By Howard Schneider
WASHINGTON (Reuters) – The Federal Reserve on Wednesday almost certainly will lower interest rates for the first time in more than four years as the U.S. central bank starts to reverse the restrictive conditions it imposed to beat back inflation, but whether policymakers opt for a half-percentage-point cut or smaller move remains up in the air.
Their choice on how they want to kick off a new easing cycle – less than two months before what is expected to be a close U.S. presidential election – likely hinges more on what signal they want to send as they pivot from the highest interest rates in a quarter of a century than about expectations for near-term macroeconomic impact, even as their worries about the job market grow.
A half-percentage-point cut – now given more than a 60% probability in rate futures markets – would signal a commitment to sustaining the current economic expansion and the job growth that goes along with it, something Fed Chair Jerome Powell has said is the top priority now that inflation is approaching the central bank’s 2% target.

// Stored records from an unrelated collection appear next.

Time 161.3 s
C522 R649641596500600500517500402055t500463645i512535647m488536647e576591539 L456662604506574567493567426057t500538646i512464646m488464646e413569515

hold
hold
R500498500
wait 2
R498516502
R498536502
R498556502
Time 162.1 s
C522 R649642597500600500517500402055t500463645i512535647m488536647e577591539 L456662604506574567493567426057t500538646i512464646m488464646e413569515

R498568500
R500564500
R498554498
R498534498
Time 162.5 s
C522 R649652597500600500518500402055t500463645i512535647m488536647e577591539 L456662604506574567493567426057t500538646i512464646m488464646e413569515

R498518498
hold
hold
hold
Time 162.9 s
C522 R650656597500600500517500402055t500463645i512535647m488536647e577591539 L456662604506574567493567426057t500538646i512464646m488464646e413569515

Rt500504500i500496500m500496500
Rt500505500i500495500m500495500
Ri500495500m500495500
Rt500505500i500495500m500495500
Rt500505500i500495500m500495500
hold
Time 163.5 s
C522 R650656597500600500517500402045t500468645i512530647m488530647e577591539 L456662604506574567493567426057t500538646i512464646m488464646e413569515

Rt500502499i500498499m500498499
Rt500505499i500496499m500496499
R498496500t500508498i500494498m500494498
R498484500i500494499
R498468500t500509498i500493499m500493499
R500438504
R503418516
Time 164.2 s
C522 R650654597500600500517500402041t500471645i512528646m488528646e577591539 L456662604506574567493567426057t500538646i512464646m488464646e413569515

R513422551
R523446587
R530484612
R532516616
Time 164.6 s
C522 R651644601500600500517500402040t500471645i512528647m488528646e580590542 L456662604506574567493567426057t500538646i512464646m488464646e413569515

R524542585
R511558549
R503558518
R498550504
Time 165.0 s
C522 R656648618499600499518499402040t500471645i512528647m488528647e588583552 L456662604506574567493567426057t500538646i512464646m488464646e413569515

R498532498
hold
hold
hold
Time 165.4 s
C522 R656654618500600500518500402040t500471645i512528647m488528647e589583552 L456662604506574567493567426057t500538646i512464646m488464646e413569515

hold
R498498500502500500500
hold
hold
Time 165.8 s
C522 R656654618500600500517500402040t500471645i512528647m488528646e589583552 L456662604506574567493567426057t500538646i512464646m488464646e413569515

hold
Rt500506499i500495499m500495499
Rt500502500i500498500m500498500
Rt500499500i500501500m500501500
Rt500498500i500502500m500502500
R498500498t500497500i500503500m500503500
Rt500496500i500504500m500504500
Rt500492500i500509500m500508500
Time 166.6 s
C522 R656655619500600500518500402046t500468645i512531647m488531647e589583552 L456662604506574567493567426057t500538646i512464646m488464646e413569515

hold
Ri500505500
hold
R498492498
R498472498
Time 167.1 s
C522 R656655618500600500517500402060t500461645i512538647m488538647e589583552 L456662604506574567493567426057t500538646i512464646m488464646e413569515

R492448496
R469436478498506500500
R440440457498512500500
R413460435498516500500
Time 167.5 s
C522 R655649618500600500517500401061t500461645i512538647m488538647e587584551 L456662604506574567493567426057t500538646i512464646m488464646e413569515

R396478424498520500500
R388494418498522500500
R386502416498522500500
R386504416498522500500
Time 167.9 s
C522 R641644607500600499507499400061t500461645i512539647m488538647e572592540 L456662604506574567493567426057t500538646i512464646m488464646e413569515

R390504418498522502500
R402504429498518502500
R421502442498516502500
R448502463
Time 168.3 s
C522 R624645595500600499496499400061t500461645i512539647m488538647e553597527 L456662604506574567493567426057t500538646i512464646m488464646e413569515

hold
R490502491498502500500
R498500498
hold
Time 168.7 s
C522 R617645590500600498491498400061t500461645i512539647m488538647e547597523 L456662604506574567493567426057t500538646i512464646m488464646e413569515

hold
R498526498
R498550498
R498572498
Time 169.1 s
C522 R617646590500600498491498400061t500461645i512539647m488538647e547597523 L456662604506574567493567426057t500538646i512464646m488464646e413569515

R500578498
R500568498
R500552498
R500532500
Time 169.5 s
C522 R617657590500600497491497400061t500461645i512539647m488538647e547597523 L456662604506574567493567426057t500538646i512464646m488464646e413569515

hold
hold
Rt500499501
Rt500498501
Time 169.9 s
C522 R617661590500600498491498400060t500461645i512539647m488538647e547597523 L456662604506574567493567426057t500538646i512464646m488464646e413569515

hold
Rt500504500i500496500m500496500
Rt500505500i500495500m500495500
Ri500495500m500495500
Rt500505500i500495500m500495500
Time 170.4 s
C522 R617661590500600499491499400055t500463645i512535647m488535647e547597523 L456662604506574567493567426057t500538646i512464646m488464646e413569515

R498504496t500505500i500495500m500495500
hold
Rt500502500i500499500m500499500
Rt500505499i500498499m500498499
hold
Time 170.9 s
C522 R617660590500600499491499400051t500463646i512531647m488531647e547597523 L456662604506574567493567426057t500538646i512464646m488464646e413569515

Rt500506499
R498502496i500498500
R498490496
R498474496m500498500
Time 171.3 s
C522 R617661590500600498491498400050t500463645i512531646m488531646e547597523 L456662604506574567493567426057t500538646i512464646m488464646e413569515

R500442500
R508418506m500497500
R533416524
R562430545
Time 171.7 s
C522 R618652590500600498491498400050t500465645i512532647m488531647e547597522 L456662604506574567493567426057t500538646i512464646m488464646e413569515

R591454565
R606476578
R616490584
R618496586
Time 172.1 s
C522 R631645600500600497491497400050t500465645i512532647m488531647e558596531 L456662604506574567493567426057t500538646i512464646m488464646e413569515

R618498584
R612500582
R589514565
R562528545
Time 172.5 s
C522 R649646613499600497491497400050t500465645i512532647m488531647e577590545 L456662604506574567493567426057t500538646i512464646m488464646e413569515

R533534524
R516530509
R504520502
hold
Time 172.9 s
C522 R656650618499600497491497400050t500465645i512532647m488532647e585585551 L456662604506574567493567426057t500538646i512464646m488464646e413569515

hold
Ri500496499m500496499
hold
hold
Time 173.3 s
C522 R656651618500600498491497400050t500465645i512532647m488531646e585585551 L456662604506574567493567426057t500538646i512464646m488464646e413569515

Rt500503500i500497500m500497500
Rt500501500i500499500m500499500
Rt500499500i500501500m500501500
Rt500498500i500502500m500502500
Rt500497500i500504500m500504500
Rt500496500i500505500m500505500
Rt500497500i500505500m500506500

A quarter-percentage-point reduction in borrowing costs would be more consistent with how the Fed has begun prior easing cycles outside of any brewing crisis. It would align with the cautious approach policymakers said they were taking towards rate cuts, and track economic data that has shown the economy slowing but not, seemingly, about to crack.
Recent job growth has come down from the high levels of the COVID-19 era, but remains positive; retail sales and industrial production data released on Tuesday beat expectations; and an Atlanta Fed model that tracks estimates of economic growth based on incoming data shows the economy is expanding at a 3.0% annual rate so far in the third quarter, above the central bank’s estimates of U.S. potential.
“We have never come close to a major tipping point on interest rates without more certainty” about how it would start, Diane Swonk, the chief economist at KPMG, wrote on Monday ahead of the start of the Fed’s latest two-day policy meeting. But while a 50-basis-point cut “will no doubt be discussed,” Swonk said, “Powell is unlikely to have the votes.”
Others argued that after the Fed’s last meeting in July, at which several policymakers were open to cutting rates at that time, and with investors flocking towards bets on a half-percentage-point cut, doing less would be seen as failing to deliver on Powell’s statement last month that he did not want the labor market to weaken any further.
“The Fed will deliver a 50-basis-point cut to jump-start the easing cycle and will seek … to reassure that it is not behind the curve and strengthen confidence” that the expansion will continue as inflation eases further, Evercore ISI Vice Chairman Krishna Guha wrote, while noting that there could be as many as three dissents, an unusual fracture of Powell’s efforts to operate by consensus.
INFLATION BATTLE
The Fed’s rate decision and new policy statement are scheduled to be released at 2 p.m. EDT (1800 GMT) along with updated economic projections that will show how much lower policymakers anticipate rates will fall over this year and in 2025. Officials will also update their outlooks for inflation, unemployment and economic growth.
The Fed’s benchmark policy rate has been held in the current 5.25%-5.50% range for 14 months. That is longer than three of the last-six Fed “hold” periods but is short of the 15 months that rates sat unchanged before the 2007-2009 financial crisis and even further shy of the 18-month pause during the “Great Moderation” of the late 1990s.
While the rate decision itself is critical, how Powell describes that choice and the outlook for borrowing costs during his post-meeting press conference may be more so. He is due to begin his remarks half an hour after the release of the policy statement and projections.
The Fed’s decision, the tenor of the statement and Powell’s press conference, and the market’s reaction to it, will come roughly seven weeks before the end of a U.S. presidential election campaign that may turn at least partly on voter perceptions about pocketbook issues like food and housing costs.
In the aftermath of the pandemic, a combination of goods scarcity, massive spending, labor shortages, large government deficits, and aggressive corporate pricing drove inflation to a 40-year high in 2022.
While wage growth was also strong and for many workers exceeded the pace of price increases, sentiment was dour for much of the time as the Fed ratcheted up interest rates to try to slow the economy, home mortgage rates rose in response, and banks curbed credit for many types of loans and borrowers.
Inflation by the Fed’s most watched measure is now about a half a percentage point away from the central bank’s target, and expected to come down gradually through the rest of 2024 and next year.
The economy by almost all measures has fared better than expected through it all, with the Fed now expected to shift gears and offer its first clues on Wednesday about how fast and how far it plans to pivot.